Barry Coleman still remembers that day in 1983 when the publisher of the house of Weidenfeld & Nicolson urgently called him.

For the writer and ghostwriter, the call was not reassuring.

"Clearly, something had gone horribly wrong," he said in an interview with The

Guardian

.

And indeed, the problem was serious.

The publisher had paid Mick Jagger $ 1 million for an autobiography that did not advance an inch.

To make matters worse, Barry Coleman took over from a respected colleague who had thrown in the towel.

“They said to me, 'You're the only person we know who can do this.'

So, quite surrealistically, I became the ghostwriter of Mick Jagger's ghostwriter, ”he explained.

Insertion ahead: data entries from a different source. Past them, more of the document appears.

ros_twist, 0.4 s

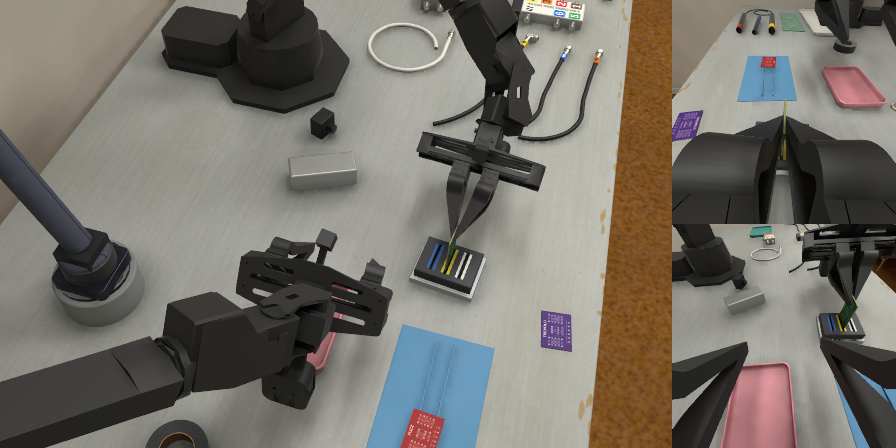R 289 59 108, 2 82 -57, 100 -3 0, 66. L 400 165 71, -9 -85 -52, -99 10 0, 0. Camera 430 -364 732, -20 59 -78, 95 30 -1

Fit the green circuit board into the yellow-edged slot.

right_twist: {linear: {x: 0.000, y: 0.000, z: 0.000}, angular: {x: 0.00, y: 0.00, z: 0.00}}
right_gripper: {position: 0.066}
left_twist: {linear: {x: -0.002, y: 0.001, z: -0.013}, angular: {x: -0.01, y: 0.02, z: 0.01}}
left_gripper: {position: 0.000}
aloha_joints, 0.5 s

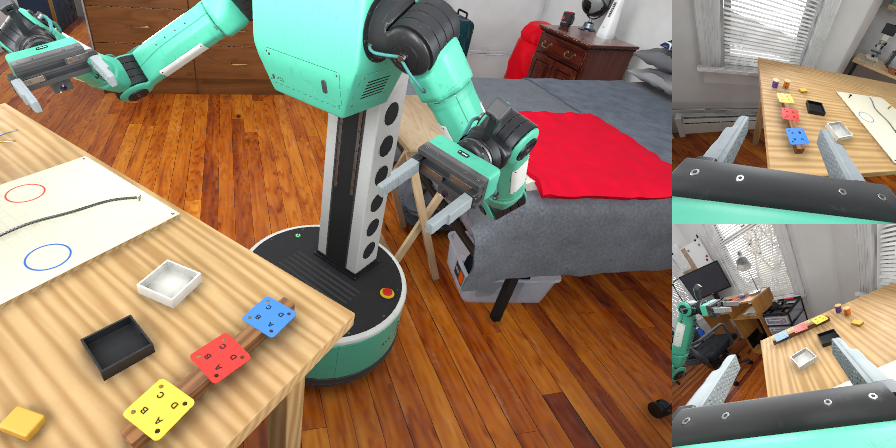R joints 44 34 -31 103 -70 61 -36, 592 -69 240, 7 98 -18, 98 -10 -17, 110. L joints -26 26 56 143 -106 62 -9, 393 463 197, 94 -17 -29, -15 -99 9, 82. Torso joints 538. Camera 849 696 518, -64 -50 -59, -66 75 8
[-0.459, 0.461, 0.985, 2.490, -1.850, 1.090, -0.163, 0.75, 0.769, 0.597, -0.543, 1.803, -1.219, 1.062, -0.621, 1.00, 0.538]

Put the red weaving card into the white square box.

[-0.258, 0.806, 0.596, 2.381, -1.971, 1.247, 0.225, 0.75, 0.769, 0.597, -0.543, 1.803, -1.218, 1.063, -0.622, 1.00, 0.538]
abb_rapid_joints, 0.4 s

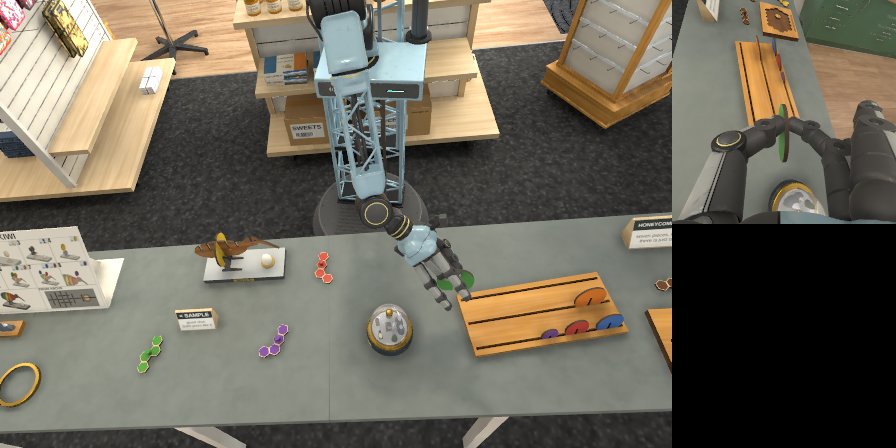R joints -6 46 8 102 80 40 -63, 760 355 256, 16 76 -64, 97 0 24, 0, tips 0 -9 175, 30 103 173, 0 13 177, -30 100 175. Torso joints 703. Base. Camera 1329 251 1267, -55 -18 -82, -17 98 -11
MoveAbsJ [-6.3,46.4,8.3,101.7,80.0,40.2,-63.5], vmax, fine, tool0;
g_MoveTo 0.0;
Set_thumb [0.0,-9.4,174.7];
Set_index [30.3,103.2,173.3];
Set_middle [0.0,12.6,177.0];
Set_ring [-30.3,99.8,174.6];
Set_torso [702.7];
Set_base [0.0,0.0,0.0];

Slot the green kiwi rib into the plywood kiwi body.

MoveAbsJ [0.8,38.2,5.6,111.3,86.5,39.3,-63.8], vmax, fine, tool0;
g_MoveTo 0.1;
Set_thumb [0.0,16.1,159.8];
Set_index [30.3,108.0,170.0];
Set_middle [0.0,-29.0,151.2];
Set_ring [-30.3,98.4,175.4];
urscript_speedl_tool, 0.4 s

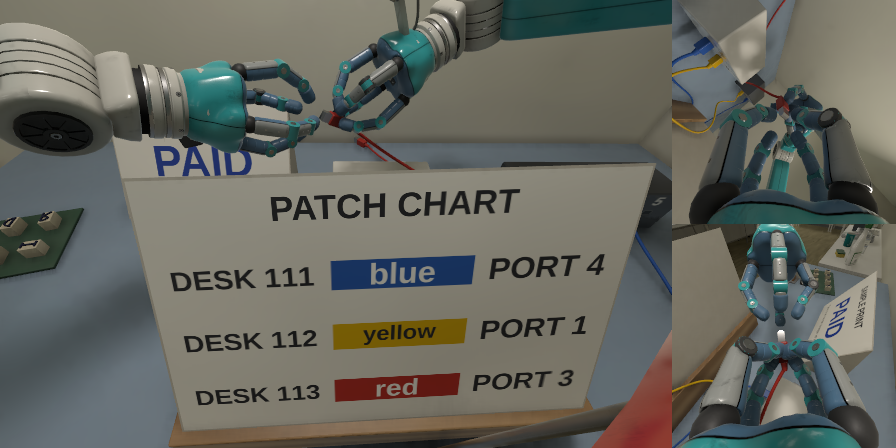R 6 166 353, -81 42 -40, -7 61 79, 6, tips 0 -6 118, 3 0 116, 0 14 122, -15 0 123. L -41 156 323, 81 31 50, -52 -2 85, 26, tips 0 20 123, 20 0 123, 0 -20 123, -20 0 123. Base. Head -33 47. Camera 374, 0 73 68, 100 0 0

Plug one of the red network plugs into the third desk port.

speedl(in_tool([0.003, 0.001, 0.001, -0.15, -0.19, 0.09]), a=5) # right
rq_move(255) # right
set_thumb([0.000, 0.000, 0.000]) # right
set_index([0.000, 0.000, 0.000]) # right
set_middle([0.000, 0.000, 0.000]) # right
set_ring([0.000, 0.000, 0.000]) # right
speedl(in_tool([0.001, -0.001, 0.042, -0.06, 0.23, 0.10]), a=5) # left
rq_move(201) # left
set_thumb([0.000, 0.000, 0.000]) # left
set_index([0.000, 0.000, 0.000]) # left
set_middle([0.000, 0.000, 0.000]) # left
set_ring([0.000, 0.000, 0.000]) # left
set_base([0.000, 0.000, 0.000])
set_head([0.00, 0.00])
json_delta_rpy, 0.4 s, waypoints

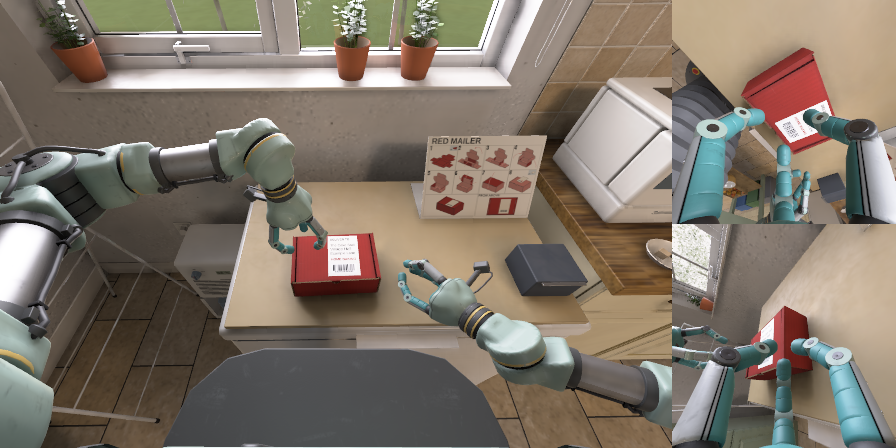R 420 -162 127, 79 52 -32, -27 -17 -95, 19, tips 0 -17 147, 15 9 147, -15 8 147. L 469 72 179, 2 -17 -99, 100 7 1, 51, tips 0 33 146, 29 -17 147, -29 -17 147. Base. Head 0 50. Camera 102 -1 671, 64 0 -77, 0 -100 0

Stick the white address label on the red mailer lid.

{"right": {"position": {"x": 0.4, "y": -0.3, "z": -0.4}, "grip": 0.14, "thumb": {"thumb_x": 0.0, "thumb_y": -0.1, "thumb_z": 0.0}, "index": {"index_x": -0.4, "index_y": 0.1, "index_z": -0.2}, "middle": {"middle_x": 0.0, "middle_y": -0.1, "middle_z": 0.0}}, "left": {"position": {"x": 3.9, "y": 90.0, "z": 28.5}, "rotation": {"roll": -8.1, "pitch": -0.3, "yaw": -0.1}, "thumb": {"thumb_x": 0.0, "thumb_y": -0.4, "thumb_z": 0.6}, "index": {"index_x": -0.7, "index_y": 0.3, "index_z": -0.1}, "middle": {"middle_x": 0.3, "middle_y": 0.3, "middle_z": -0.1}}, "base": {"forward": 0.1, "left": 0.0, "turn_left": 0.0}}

But very quickly, the writer realized that the leader of the Rolling Stones simply had no desire to bring the project to fruition.

Keep the legend intact

“We had a conversation and then he stopped answering my calls. Then the publishers told me that they now had a deal for the US market, but they needed the book finished within two weeks or the deal was canceled, ”continued Barry Coleman who at that time- there were just two presentable chapters and a messy “bunch of interview transcripts”. “We had talked a lot about whether he still wanted to move forward or if we could do it again, but differently. He just didn't want to do it. I think he respected his audience by refusing to give them anything ordinary about an extraordinary life… In a way, that tells you more about Mick than anything that could have come out in a book mediocre, ”the author concluded.

In the end Barry Coleman resigned and Mick Jagger cut the project short by repaying the million dollars in advance that the publisher had paid him.

Today more than ever, the prospect of an autobiography of Mick Jagger remains a fantasy for many editors, especially after the success of that of Keith Richards published in 2010. Unfortunately, the indefatigable rocker of 77 years seems determined to take his secrets to his grave.

Legends fuel fantasies when chronicles dust the shelves.

We have to believe that Mick Jagger's life will remain in the first category.